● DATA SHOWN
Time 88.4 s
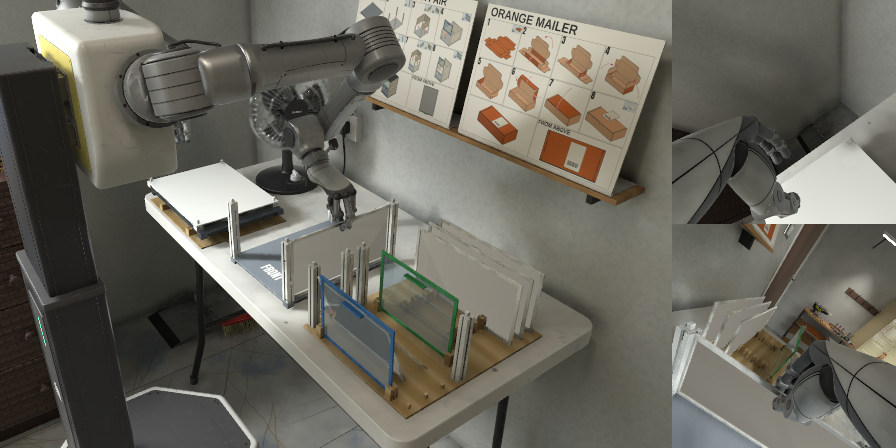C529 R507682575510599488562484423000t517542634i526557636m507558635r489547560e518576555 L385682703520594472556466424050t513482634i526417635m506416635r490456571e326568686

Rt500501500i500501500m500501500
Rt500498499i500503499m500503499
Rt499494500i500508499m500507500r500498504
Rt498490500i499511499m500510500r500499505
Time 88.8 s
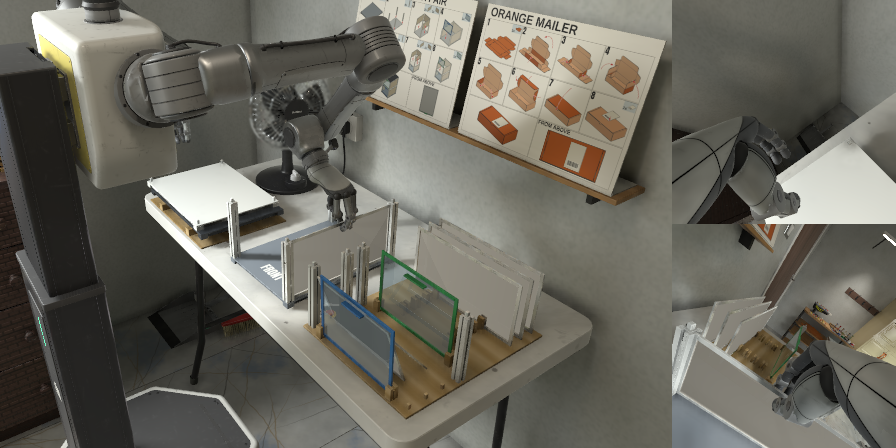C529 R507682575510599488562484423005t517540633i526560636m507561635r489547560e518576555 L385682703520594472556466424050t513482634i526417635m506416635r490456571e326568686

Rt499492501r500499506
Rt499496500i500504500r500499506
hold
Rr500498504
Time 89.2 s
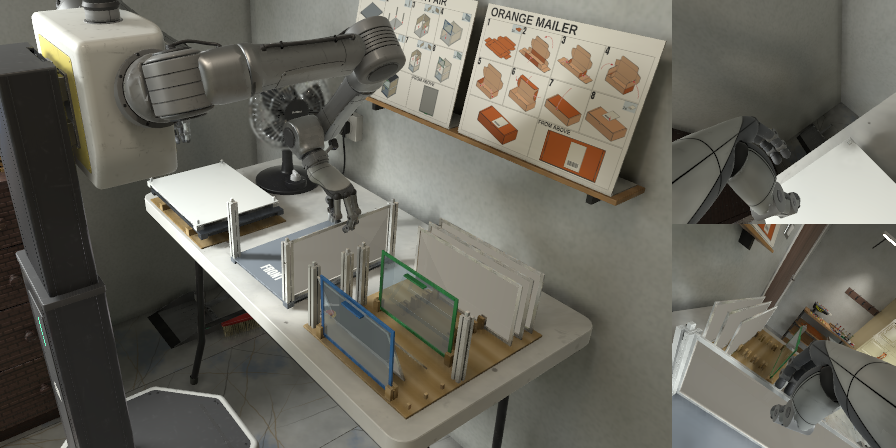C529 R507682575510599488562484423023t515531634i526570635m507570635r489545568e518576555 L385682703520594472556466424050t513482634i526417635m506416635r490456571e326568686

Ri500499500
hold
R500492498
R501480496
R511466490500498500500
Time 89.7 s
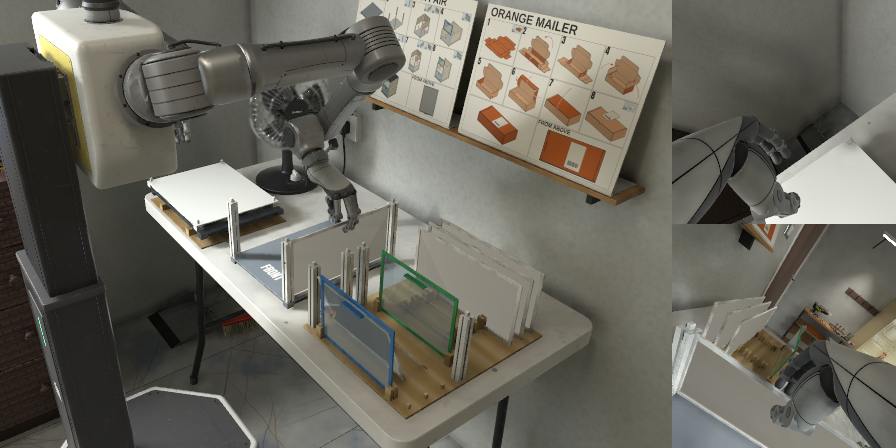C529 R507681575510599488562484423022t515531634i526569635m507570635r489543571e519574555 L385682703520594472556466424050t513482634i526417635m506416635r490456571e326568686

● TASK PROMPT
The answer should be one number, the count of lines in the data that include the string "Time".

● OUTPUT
4